We often criticize young people for political apathy but, given what's offered them, why would they be drawn to politics? Isn't that the story of governance in the 21st century - government that refuses to look to the horizon to see what awaits today's young people when we're safely gone having cheated them out of their future?

The Disaffected Lib said...

I think that's where "SS/DD" comes from, doesn't it Zoombats? My old bones are getting too weary for this crap.

The Disaffected Lib said...

Thwap - don't get "cross." My late grandmother often said she was cross and it didn't do her a damned bit of good.

Linda McQuaig writes many things, some more persuasive than others. I think I'll pass on that one.

rumleyfips said...

Curious, I looked ay the Old Fool's plan for self-sufficiency (it didn't take long; there is no real plan ) . O'Tool says his plan is just like Trump's ' America first '. O boy.

The Disaffected Lib said...


Trump's "America first" policy was based on exploiting the enormity of the US economy to bring other nations to their knees. He acted with perceived impunity.

Canada would have a tough time replicating that. Then again it's O'Toole, a guy who thinks Wexit is still a thing. Not ready for prime time.

Northern PoV said...

Good post and many good comments ...

"They all possess defective memories"

I call it wilful ignorance ... in this case, supported by "branding" and media acquiescence. (Harper's frankenstein monster got the blue label, CDNs alternate from the red brand)

.....................

And with this new "10 years" schtick, CONs have essentially abandoned the deficit hawk position. Everyone loves Quantitative Easing now. But they'll still get media coverage as the 'fiscally responsible; alternative.
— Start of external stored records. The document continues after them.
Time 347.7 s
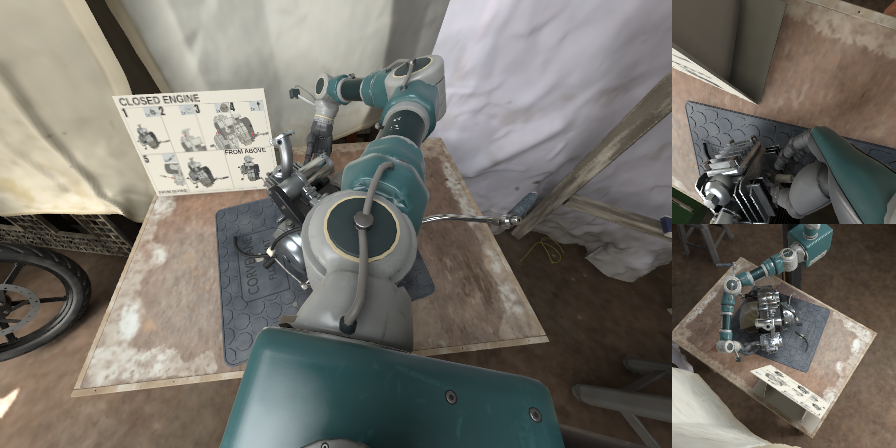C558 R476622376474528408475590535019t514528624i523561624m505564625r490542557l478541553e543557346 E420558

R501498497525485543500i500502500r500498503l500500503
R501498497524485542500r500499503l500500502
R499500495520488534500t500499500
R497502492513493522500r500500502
The Disaffected Lib said...

I just don't see much substance there, NPoV. O'Toole seems to be reading from a script he doesn't understand.
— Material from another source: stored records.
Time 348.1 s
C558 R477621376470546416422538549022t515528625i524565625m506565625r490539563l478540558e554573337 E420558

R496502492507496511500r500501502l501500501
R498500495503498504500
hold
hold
Purple library guy said...

Conservatives always talk fiscal responsibility, but what they do in office is cut revenue, partly to give their buddies goodies, but partly with the deliberate intent of creating deficits so they will have a better excuse to cut social programs. They hate social programs not because they cost money, but because they make low-wage workers less desperate and harder to bully.

That said, on that one quote I very reluctantly feel I must be fair to O'Toole. When he said "We’re going to come up with a plan that shows there is no bogeyman with the Conservatives, that we’re going to try and get back to a balanced budget in two or three years or something like that." I think it's just a sort of spoken-word bad grammar thing--his intent was to say that the Conservatives would not be bogeymen who would try to balance the budget in two or three years--that he acknowledged that would be a stupid thing to try to do and he wanted people not to be scared that he would try such a thing. That goes with his further point about economic growth. It's actually pretty sane-sounding stuff, for a Conservative.
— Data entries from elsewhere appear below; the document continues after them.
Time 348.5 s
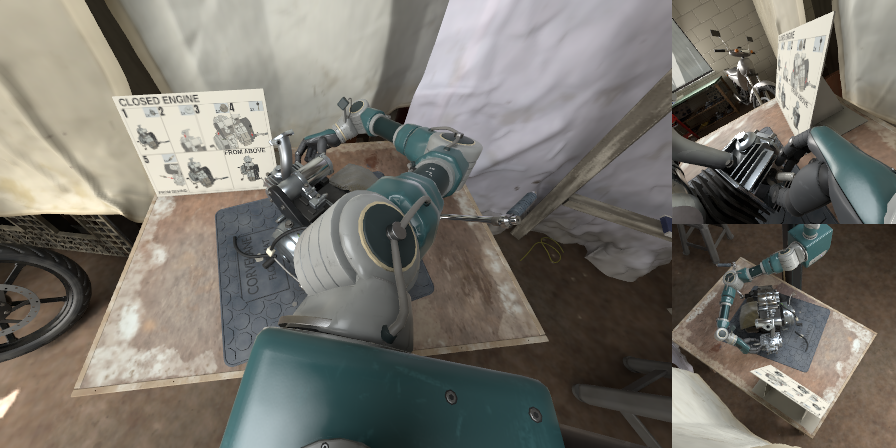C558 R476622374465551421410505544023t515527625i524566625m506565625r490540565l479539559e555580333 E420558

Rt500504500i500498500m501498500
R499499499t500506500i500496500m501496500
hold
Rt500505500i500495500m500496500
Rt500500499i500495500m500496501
And while he's lying in a way (if elected, he undoubtedly would break out the austerity), he's also telling the truth because of course austerity pretty much never causes budgets to balance so no, there's no threat a Conservative government would balance the budget. It's just that the things the deficit went to funding would be completely worthless and counterproductive, as opposed to under the Liberals where there are some decent things to go with all the worthless counterproductive ones [cough]pipelines[/cough].

Anonymous said...

Just another Conservative with a hole in its head.